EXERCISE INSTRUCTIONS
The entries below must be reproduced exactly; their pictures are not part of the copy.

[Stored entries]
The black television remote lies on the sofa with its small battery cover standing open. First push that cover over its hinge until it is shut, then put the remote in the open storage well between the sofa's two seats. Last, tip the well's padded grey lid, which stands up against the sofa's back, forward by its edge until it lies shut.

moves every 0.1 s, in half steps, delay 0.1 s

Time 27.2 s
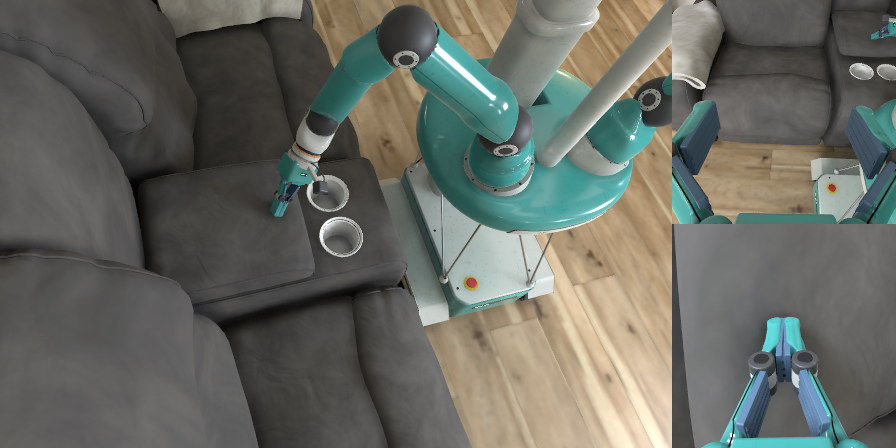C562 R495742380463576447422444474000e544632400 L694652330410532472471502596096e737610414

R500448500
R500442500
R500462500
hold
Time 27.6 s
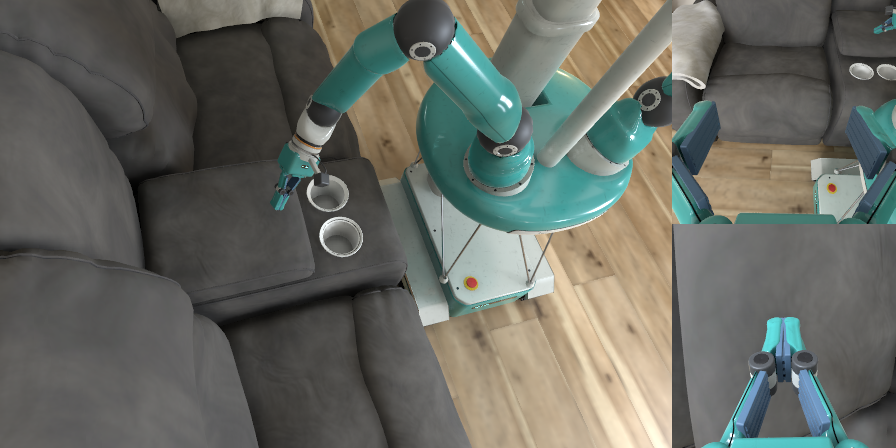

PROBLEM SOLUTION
The black television remote lies on the sofa with its small battery cover standing open. First push that cover over its hinge until it is shut, then put the remote in the open storage well between the sofa's two seats. Last, tip the well's padded grey lid, which stands up against the sofa's back, forward by its edge until it lies shut.

moves every 0.1 s, in half steps, delay 0.1 s

Time 27.2 s
C562 R495742380463576447422444474000e544632400 L694652330410532472471502596096e737610414

R500448500
R500442500
R500462500
hold
Time 27.6 s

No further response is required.